Un camino por aquellas salas. Los pasos que resuenan en su silencio. Solo. Lugares inexplorados en los que las palabras escritas hacen despertar las manos de los pintores, su imaginación, sus sentimientos y resuenan en las salas del interior del alma como voces nuevas. Incluso la locura, la razón perdida que viaja hasta la luna, dando lugar a la ira, la pasión. Pasos que resuenan que pisan por primera vez regiones de nuestro interior. Ahora también se siente como Orlando. Cada personaje es él. Se descubre en ellos con la guía del arte. Los pasos del arte resonando en lo recóndito de las salas de su sentimiento y su razón.

Herminia que se disfraza, sale de noche, busca, fracasa, huye, se refugia, encuentra la sencillez de los pastores. Soy yo, dice Eneas. Y recuerda la investidura antes de salir, el embarco en medio de las brumas de la noche polar, su miedo ante lo que vendrá, el fracaso de llegar y no encontrar a nadie, el refugio en la tranquilidad de la casa de Armando. Soy yo. Luchas de amor y desengaño, de encuentros que se realizan o quedan en un anhelo constante.

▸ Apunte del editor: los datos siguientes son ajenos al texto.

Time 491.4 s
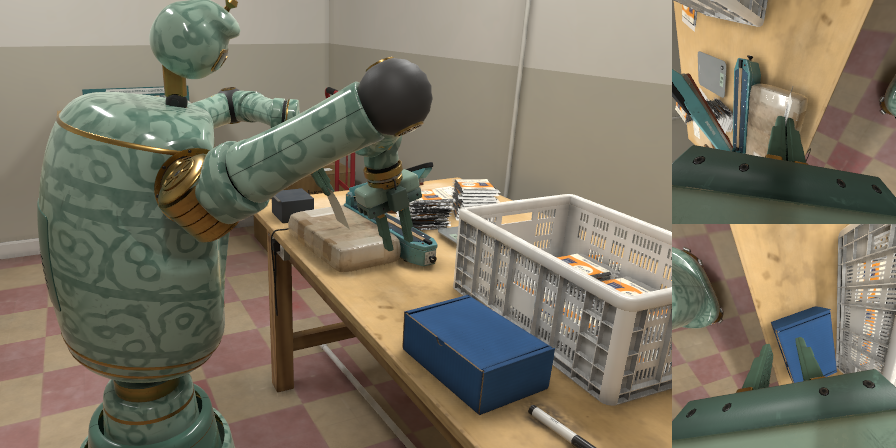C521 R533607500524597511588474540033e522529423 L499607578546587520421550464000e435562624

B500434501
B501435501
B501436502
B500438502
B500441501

Entretanto descubre la belleza que se esconde en las palabras, en las imágenes. Guerras, pecados, miserias, selvas oscuras que existen, que dan miedo, que lo inmovilizan ante la devastación, que lo hunden en un mal que parece irremediable, que está también dentro de él. Y, sin embargo, puede caminar entre los peligros, entre los desastres porque siente que existe con igual realidad el calor fluido, centrífugo, constante, de una belleza hecha amor que corrobora su existencia, que le da la medida de su valor y le hace salir de sí. ¿Una locura?

Eneas ya no se siente solo. Es un heredero de tantas personas que lo quieren, que sin saberlo lo han querido en su historia o simplemente han querido, sin más. Movido por la esperanza sale de villa Massimo para seguir su camino por la ciudad antes de volver a su tierra ¿qué lo espera? ¿a quién encontrará? Buscará las historias, las palabras en tacto de piedra, color de aire o vibración de sonido hasta encontrar la belleza que lo acompaña. Su pequeñez la ve ante los cristales del portal traspasando el umbral de la puerta.

miércoles, 7 de enero de 2009

Nazareni

Tenía algo de Apolo o del David en la posición de sus piernas y de la cintura. Llevaba un abrigo de tres cuartos gris, ceñido para resaltar el triangulo de sus hombros y el último botón. En lo alto de aquella breve escalera parecía haber nacido para permanecer allí convertido en estatua. Su cabeza, un poco inclinada mientras hablaba por teléfono, parecía conceder su asentimiento al consenso de los sentidos y la medida.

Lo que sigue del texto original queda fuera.